Weird RMSF curve

GROMACS version: 2020.2
GROMACS modification: No
Here post your question

Dear All
I calculated the rmsf curve using “gmx rmsf -s step4.0_minimization.tpr -f outputbox.xtc -o rmsf_per_resi.xvg -ox average.pdb -res”
trajectory is after concatenating 80ns simulation followed by cluster and center.
the rmsd curve is looks ok. Why rmsf is so weird?


Are you simulating a dimer? Chain A has residues ~420 to ~520 and chain B has 1 to ~60?

Yes. Its dimer. Residue no are same as you mentioned. How to fix it?

Analyze each chain separately.

Hello @jalemkul and @veerubiotech,

Do we analyze each group separately by making the ndx file? If so, which selections do we make to generate the rmsf curve of different residues? I created the ndx file and selected Protein + C-alpha, using the command gmx rmsf -s md1.tpr -f md1_center.xtc -n proteinca.ndx -o rmsf_protein.xvg -res but I get this similar curve.

Thank you in advance for your suggestions and expertise.

Similar to what? What are the two conditions. Note that “Protein + C-alpha” is already a default group (C-alpha) so there’s no point in creating such a group. You would have to select by residue to get a chain into one group. Using -res has no effect when your selection contains only one atom per residue (Cα).

Sorry for the confusion, and thank you for your reply. I am getting an RMSF curve where there are the connections as there are above when I use -res. I see that you mentioned to separate the chains, but have not been able to do so using make_ndx.

You have to create index groups by ranges of residues or provide an input coordinate file (PDB) that supports chain identifiers (and has them) so you can make the selection that way.

I see, thank you for your reply. I attempted this by using gmx editconf -f protein.tpr -o protein.pdb to create a pdb file. Next, I used gmx make_ndx -f protein.pdb -o prot.ndx. With this, I am not seeing the chain identifiers in the menu. Have I made some error in this approach?

Does “protein.pdb” have a valid chain identifier in it?

If it does, it’s a simple matter of specifying “chain A,” “chain B,” etc. at the make_ndx prompt.

How can I check this? It does not seem to be available through make_ndx.

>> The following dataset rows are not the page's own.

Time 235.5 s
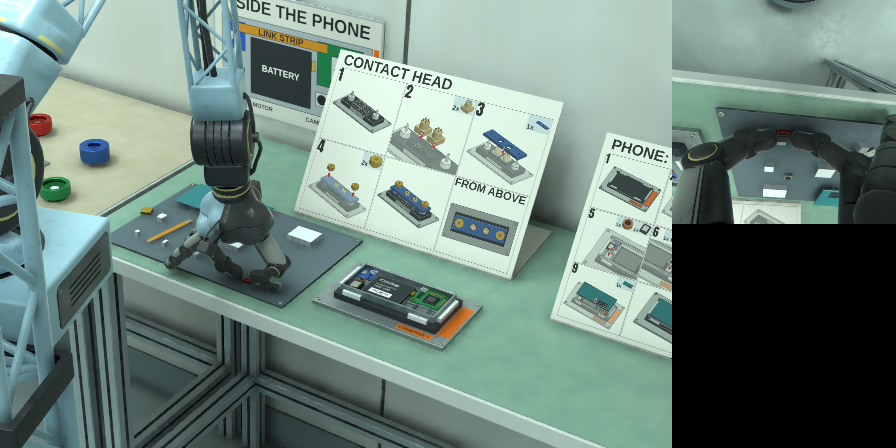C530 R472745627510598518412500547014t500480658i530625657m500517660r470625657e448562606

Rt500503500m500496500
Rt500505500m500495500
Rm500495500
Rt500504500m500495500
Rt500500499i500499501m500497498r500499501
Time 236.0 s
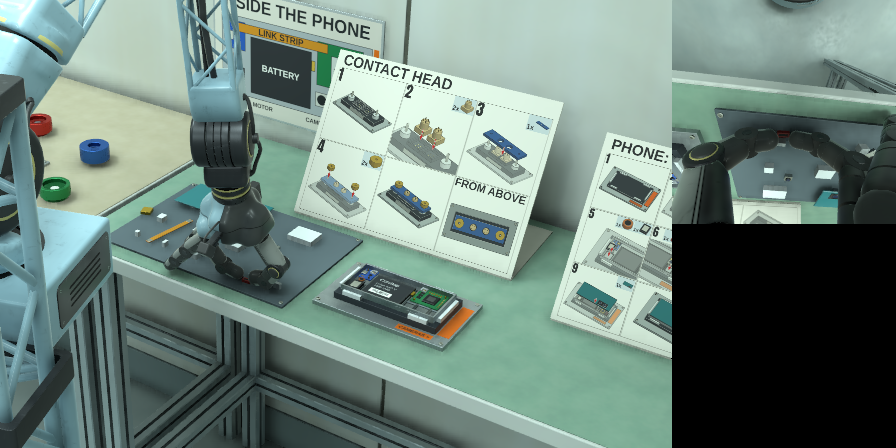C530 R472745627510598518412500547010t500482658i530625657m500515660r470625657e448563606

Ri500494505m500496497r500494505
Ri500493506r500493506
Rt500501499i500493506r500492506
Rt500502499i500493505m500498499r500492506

Inspect the PDB file for chain identifiers. If they’re not there, add them (editconf -label, etc.). The option to select by chain is absolutely part of the make_ndx syntax. I just used it to confirm.

Analysing Protein...

  0 System              :  1079 atoms
  1 Protein             :  1001 atoms
  2 Protein-H           :  1001 atoms
  3 C-alpha             :   129 atoms
  4 Backbone            :   387 atoms
  5 MainChain           :   517 atoms
  6 MainChain+Cb        :   634 atoms
  7 MainChain+H         :   517 atoms
  8 SideChain           :   484 atoms
  9 SideChain-H         :   484 atoms
 10 Prot-Masses         :  1001 atoms
 11 non-Protein         :    78 atoms
 12 Water               :    78 atoms
 13 SOL                 :    78 atoms
 14 non-Water           :  1001 atoms

 nr : group      '!': not  'name' nr name   'splitch' nr    Enter: list groups
 'a': atom       '&': and  'del' nr         'splitres' nr   'l': list residues
 't': atom type  '|': or   'keep' nr        'splitat' nr    'h': help
 'r': residue              'res' nr         'chain' char
 "name": group             'case': case sensitive           'q': save and quit
 'ri': residue index

> chain A

Found 1079 atoms with chain identifier A

 15 chA                 :  1079 atoms

Thank you, that worked as well. But, after using the -res identifier I still get an RMSF plot as above, where some of the peaks are connected. What else may cause this?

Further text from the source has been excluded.